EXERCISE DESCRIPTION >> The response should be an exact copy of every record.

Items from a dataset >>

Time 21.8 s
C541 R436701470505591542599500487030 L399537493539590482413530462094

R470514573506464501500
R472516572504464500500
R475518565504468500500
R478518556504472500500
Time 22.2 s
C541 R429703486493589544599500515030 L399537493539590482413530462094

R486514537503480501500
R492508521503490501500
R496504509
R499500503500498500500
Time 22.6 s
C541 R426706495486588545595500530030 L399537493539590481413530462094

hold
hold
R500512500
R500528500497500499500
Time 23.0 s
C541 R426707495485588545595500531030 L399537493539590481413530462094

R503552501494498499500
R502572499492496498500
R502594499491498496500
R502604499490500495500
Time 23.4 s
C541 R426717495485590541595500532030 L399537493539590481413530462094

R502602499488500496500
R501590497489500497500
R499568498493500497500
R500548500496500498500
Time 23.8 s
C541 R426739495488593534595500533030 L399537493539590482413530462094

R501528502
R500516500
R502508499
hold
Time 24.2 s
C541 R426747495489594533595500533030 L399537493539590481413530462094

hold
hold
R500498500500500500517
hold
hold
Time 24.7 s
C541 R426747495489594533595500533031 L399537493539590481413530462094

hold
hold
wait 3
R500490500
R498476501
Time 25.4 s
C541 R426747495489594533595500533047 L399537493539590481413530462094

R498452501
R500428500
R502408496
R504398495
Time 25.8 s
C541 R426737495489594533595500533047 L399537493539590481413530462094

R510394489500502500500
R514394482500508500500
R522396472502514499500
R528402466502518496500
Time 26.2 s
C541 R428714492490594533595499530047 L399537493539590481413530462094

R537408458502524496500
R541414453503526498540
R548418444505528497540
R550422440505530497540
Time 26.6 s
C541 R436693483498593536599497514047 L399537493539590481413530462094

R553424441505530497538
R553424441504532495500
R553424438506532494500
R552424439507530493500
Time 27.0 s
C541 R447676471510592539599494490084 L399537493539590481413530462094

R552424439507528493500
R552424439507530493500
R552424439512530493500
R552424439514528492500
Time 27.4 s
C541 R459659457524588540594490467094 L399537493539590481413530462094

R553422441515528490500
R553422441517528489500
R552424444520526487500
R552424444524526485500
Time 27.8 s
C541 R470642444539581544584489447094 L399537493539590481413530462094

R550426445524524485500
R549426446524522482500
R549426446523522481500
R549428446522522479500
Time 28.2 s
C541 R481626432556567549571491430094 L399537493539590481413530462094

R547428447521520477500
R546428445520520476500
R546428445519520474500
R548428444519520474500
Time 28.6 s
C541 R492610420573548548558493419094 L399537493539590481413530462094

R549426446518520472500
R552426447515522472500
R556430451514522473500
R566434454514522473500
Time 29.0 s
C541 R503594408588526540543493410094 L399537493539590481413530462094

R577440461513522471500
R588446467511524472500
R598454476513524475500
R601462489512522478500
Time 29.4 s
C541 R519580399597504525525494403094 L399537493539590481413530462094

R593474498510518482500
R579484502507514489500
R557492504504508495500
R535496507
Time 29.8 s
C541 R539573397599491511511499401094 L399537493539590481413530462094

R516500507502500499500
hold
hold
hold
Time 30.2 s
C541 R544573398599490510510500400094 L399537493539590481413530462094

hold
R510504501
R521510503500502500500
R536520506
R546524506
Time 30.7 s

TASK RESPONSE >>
Time 21.8 s
C541 R436701470505591542599500487030 L399537493539590482413530462094

R470514573506464501500
R472516572504464500500
R475518565504468500500
R478518556504472500500
Time 22.2 s
C541 R429703486493589544599500515030 L399537493539590482413530462094

R486514537503480501500
R492508521503490501500
R496504509
R499500503500498500500
Time 22.6 s
C541 R426706495486588545595500530030 L399537493539590481413530462094

hold
hold
R500512500
R500528500497500499500
Time 23.0 s
C541 R426707495485588545595500531030 L399537493539590481413530462094

R503552501494498499500
R502572499492496498500
R502594499491498496500
R502604499490500495500
Time 23.4 s
C541 R426717495485590541595500532030 L399537493539590481413530462094

R502602499488500496500
R501590497489500497500
R499568498493500497500
R500548500496500498500
Time 23.8 s
C541 R426739495488593534595500533030 L399537493539590482413530462094

R501528502
R500516500
R502508499
hold
Time 24.2 s
C541 R426747495489594533595500533030 L399537493539590481413530462094

hold
hold
R500498500500500500517
hold
hold
Time 24.7 s
C541 R426747495489594533595500533031 L399537493539590481413530462094

hold
hold
wait 3
R500490500
R498476501
Time 25.4 s
C541 R426747495489594533595500533047 L399537493539590481413530462094

R498452501
R500428500
R502408496
R504398495
Time 25.8 s
C541 R426737495489594533595500533047 L399537493539590481413530462094

R510394489500502500500
R514394482500508500500
R522396472502514499500
R528402466502518496500
Time 26.2 s
C541 R428714492490594533595499530047 L399537493539590481413530462094

R537408458502524496500
R541414453503526498540
R548418444505528497540
R550422440505530497540
Time 26.6 s
C541 R436693483498593536599497514047 L399537493539590481413530462094

R553424441505530497538
R553424441504532495500
R553424438506532494500
R552424439507530493500
Time 27.0 s
C541 R447676471510592539599494490084 L399537493539590481413530462094

R552424439507528493500
R552424439507530493500
R552424439512530493500
R552424439514528492500
Time 27.4 s
C541 R459659457524588540594490467094 L399537493539590481413530462094

R553422441515528490500
R553422441517528489500
R552424444520526487500
R552424444524526485500
Time 27.8 s
C541 R470642444539581544584489447094 L399537493539590481413530462094

R550426445524524485500
R549426446524522482500
R549426446523522481500
R549428446522522479500
Time 28.2 s
C541 R481626432556567549571491430094 L399537493539590481413530462094

R547428447521520477500
R546428445520520476500
R546428445519520474500
R548428444519520474500
Time 28.6 s
C541 R492610420573548548558493419094 L399537493539590481413530462094

R549426446518520472500
R552426447515522472500
R556430451514522473500
R566434454514522473500
Time 29.0 s
C541 R503594408588526540543493410094 L399537493539590481413530462094

R577440461513522471500
R588446467511524472500
R598454476513524475500
R601462489512522478500
Time 29.4 s
C541 R519580399597504525525494403094 L399537493539590481413530462094

R593474498510518482500
R579484502507514489500
R557492504504508495500
R535496507
Time 29.8 s
C541 R539573397599491511511499401094 L399537493539590481413530462094

R516500507502500499500
hold
hold
hold
Time 30.2 s
C541 R544573398599490510510500400094 L399537493539590481413530462094

hold
R510504501
R521510503500502500500
R536520506
R546524506
Time 30.7 s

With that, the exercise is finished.